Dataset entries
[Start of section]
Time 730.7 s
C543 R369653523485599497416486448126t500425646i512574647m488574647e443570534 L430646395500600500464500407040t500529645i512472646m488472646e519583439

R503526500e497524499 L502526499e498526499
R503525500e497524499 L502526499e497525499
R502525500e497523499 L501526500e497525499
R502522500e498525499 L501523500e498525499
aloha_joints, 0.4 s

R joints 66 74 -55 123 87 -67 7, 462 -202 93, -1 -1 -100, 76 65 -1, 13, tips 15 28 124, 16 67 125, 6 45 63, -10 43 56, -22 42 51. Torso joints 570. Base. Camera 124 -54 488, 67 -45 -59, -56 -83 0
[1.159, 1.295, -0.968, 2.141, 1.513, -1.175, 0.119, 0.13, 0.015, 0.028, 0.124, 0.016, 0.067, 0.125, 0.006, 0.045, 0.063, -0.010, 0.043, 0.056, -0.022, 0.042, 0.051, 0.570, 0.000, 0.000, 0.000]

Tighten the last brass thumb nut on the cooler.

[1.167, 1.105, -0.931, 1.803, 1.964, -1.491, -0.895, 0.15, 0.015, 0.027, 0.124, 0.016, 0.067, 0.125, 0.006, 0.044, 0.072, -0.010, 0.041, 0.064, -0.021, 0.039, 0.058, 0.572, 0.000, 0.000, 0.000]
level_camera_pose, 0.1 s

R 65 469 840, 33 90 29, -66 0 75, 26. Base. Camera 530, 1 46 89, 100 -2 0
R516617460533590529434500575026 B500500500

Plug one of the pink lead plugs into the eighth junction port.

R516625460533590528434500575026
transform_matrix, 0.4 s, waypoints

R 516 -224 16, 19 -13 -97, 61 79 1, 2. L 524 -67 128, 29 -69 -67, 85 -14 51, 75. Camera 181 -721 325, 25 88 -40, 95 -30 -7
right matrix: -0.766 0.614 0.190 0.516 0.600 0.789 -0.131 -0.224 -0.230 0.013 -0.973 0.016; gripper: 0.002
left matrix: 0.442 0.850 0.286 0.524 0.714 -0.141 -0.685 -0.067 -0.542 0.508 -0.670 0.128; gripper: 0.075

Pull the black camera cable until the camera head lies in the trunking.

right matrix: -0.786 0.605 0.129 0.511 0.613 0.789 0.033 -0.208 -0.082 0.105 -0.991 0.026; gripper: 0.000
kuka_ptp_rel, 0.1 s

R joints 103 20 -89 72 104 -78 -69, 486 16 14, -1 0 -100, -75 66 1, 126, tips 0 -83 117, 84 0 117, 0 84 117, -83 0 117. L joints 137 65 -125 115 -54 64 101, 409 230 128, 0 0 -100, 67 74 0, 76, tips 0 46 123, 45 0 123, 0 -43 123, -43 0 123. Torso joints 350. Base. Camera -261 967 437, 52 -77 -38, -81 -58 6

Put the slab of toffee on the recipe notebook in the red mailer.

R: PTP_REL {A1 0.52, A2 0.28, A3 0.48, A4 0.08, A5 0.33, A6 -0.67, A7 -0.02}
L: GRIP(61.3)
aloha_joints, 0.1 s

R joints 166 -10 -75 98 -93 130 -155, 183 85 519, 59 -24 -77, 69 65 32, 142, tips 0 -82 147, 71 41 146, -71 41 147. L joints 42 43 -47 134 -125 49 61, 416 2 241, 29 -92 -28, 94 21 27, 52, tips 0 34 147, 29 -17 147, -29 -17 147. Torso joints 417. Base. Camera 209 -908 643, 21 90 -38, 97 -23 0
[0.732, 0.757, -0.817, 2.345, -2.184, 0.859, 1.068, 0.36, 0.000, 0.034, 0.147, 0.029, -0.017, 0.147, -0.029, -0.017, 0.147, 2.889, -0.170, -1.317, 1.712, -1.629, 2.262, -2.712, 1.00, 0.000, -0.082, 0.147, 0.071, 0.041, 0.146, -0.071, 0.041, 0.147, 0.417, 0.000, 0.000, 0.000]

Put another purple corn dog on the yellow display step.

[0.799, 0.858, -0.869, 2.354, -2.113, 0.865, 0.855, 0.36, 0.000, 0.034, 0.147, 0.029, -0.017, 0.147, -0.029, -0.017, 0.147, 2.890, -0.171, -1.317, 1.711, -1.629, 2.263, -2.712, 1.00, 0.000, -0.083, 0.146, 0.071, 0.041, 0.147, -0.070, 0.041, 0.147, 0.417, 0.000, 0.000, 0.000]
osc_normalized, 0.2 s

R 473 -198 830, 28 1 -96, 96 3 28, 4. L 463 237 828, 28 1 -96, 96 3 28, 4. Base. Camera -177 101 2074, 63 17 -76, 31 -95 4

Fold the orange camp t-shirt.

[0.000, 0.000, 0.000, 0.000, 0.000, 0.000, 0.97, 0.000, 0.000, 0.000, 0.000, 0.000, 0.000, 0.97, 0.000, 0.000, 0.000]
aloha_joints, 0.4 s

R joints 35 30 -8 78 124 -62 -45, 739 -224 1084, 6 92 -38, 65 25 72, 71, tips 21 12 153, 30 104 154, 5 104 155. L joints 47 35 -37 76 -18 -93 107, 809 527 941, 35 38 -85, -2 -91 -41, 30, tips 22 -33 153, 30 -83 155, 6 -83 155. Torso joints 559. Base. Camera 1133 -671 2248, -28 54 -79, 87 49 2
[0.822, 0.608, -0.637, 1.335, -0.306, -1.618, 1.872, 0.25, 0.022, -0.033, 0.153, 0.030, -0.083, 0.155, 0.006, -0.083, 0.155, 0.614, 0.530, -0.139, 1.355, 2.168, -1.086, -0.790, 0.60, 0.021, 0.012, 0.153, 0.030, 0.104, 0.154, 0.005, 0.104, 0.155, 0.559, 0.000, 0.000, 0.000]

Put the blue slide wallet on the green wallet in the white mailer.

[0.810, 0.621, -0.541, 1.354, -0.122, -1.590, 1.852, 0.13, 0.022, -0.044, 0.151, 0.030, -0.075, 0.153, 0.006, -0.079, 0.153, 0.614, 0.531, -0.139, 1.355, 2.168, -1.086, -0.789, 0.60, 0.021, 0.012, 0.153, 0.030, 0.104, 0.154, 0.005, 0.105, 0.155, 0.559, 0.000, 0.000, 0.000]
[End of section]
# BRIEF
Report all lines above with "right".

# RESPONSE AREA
right matrix: -0.766 0.614 0.190 0.516 0.600 0.789 -0.131 -0.224 -0.230 0.013 -0.973 0.016; gripper: 0.002
right matrix: -0.786 0.605 0.129 0.511 0.613 0.789 0.033 -0.208 -0.082 0.105 -0.991 0.026; gripper: 0.000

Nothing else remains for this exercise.